The union has aggressively challenged the league’s control of the TV money, charging that the NFL negotiated below-market rates for the broadcast deals in exchange for a promise that the money would flow whether games are played or not. The league is required to maximize revenue under the collective-bargaining agreement. Underlying the charge, of course, is that the money is critical for keeping the owners afloat during a labor disturbance.

“Now for the good news: The NFL, until the appeal in Minnesota, has $4 billion to not play football next year. VICTORY!”, union spokesman George Atallah tweeted soon after the decision on Tuesday. Atallah did not reply for comment for this story. The district court that the NFLPA has appealed to is in Minnesota.

The NFL already is building a $900 million lockout fund, seeded with national revenue the league has held back from teams along with savings from teams not paying players non-health care benefits last year. Under terms of the CBA, the teams’ obligation to pay these benefits, such as life insurance and pension-plan payments, ceased with the expiration of the salary cap last March.
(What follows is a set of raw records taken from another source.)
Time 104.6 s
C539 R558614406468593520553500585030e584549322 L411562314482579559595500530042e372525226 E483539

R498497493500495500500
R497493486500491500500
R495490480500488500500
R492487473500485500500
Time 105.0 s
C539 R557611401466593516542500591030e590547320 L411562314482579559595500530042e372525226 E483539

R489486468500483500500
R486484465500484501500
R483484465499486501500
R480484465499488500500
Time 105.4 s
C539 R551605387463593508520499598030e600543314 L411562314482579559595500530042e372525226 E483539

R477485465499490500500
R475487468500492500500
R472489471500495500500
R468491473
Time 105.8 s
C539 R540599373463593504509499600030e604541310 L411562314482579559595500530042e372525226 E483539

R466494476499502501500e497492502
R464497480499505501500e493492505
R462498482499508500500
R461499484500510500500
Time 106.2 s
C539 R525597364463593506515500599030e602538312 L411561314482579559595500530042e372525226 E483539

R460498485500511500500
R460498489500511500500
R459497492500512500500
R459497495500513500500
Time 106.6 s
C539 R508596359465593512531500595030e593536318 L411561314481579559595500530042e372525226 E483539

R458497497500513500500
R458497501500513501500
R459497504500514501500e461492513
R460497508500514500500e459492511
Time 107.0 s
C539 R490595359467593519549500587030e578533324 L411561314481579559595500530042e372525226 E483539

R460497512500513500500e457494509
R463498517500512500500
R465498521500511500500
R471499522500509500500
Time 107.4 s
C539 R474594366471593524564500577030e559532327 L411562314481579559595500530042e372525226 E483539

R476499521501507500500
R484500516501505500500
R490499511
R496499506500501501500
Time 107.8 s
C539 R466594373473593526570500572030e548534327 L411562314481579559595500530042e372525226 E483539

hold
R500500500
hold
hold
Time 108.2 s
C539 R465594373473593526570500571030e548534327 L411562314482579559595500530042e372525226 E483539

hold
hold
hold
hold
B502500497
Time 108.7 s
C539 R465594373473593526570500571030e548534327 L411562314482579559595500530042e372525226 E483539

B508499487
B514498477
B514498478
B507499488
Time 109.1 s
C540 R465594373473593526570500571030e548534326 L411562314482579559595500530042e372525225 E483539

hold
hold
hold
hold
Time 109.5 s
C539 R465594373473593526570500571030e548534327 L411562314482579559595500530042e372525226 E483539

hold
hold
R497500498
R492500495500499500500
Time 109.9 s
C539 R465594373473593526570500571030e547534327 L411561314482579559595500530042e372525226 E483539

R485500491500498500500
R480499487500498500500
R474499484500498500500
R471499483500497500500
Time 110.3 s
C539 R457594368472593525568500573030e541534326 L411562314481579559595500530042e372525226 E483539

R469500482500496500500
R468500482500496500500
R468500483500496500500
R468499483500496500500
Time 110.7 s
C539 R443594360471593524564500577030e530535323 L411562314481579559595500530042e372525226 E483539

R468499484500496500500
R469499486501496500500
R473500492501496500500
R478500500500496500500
The union spent heavily to lobby its case with the special master, Stephen Burbank, who under the CBA hears disputes between the sides. The NFL said the union spent twice the more than $6 million Burbank awarded the union, a penalty tied to what he judged as the mistiming of whether some TV money should have been counted in 2010 or 2011.

The union used two law firms to argue its case, a source said: Dewey & LeBoeuf, its longtime legal adviser, as well as Latham & Watkins. NFLPA Executive Director DeMaurice Smith worked for Latham & Watkins until 2006, when he moved to Patton Boggs. He left Patton Boggs when he assumed the NFLPA post in 2009.

The NFL has emphasized that the TV money has to be repaid, with interest, after games resume, presuming some of the 2011 season is lost. Grubman, speaking last month, said to think of the money as debt.

“This is cash money lost we can’t spend,” he said. “We have other sources we can tap, not just the money that is the subject of the [special master].”